Updated on November 1, 2024.
Every 80 seconds, a woman dies from cardiovascular disease. In fact, it's the top killer of women around the world, claiming more lives than all forms of cancer combined. It’s the number-one cause of deaths in pregnant people and new mothers, too, with Black women dying at disproportionate rates compared to other women.
With staggering statistics like these, you’d think heart disease research would include a proportionate number of women. However, according to a 2020 study in the journal Circulation, women made up just 38.2 percent of participants in heart disease- and stroke-related clinical trials between 2010 and 2017. For heart-attack studies, the number was less than 27 percent.
“It is mind-boggling that women comprise 50 percent of the population, yet we are remarkably understudied,” says Rachel Beck, MD, a cardiologist in San Antonio, Texas.
Because research sets the standard for prevention and treatment, this invisibility can mean serious consequences for women’s heart health.
The dangers of excluding women
It’s well known that cardiovascular disease (CVD) affects men and women differently. Though chest pain is the number one symptom in women as it is in men, women are more likely than men to have subtler symptoms of heart attack, such as indigestion, shortness of breath, and back pain. Women are also usually affected later in life and have some different risk factors for the disease. These include higher rates of depression, anxiety, rheumatologic diseases like lupus, and pregnancy-related factors.
When these biological differences aren’t taken into account, in research or in the doctor’s office, it puts women at risk, says Saritha Dodla, MD, a cardiologist in Fort Worth, Texas.
Dr. Beck agrees.
“What works for a man doesn’t always work for a woman,” Beck says. When women are excluded from research, she adds, they “may receive therapy that is ineffective or harmful, or they may be withheld therapy altogether.”
Research shows that after a heart attack, healthcare providers (HCPs) tend to treat women less extensively than they treat men. For example, women are less likely to get procedures to open up clogged arteries.

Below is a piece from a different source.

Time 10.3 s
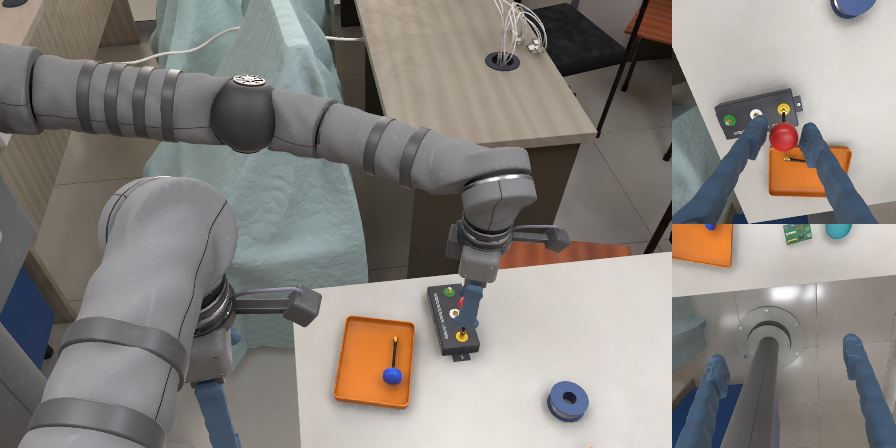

On the other hand, Dr. Dodla says, gender-specific research can help HCPs better understand how heart disease progresses in women, so they are better able to effectively diagnose and treat their female patients. More parity in research would also make it easier to educate female patients on their specific risk factors for the disease—and how to prevent it.
Why aren’t more women included in heart disease research?

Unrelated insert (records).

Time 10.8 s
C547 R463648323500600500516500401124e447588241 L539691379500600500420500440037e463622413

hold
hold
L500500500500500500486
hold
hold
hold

Even though heart disease kills more women each year than men, it’s long been mistakenly considered a men’s health issue. That means that research efforts are continually skewed toward middle-aged males, according to both Beck and Dodla.
In fact, in 1977, the U.S. Food and Drug Administration issued guidance that barred women of childbearing age from participating in clinical trials. The aim was to protect them and developing fetuses, but the flipside was that research became one-sided from a gender perspective. (The FDA lifted the ban in 1993.)

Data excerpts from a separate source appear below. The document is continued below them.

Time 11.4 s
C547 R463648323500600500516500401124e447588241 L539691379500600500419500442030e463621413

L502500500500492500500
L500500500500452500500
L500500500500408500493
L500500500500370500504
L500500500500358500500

Many trials’ criteria for participation don’t take sex sufficiently into account. For instance, if a trial excludes elderly participants, it may automatically reduce women’s enrollment in some cases because among older people with heart failure, there are more women than men. Trials led by men also seem to enroll fewer women, one study found. And it appears that fewer women than men get referred for potential participation in research trials in the first place.
Women are also thought to have less available time to participate due to family and childcare responsibilities. Evidence also suggests women may be more wary than men of participating.
Taking charge of your heart health
In light of all this, what can you do to protect your heart? Begin by being your own health advocate, says Beck.
“Women are urged to seek screening, know their family history, and take a proactive stance on their own health,” she says. That means educating yourself on the risk factors and symptoms of heart disease and doing your best to follow a heart-healthy lifestyle.
Also, talk to your HCP about having regular cholesterol screenings and blood pressure testing, says Dodla. Then ask what those results mean, and what changes you should make, if any.
“In order to effectively treat a condition, it must be considered early by the patients and practitioner,” says Beck. “Change is happening, but it will take more time.”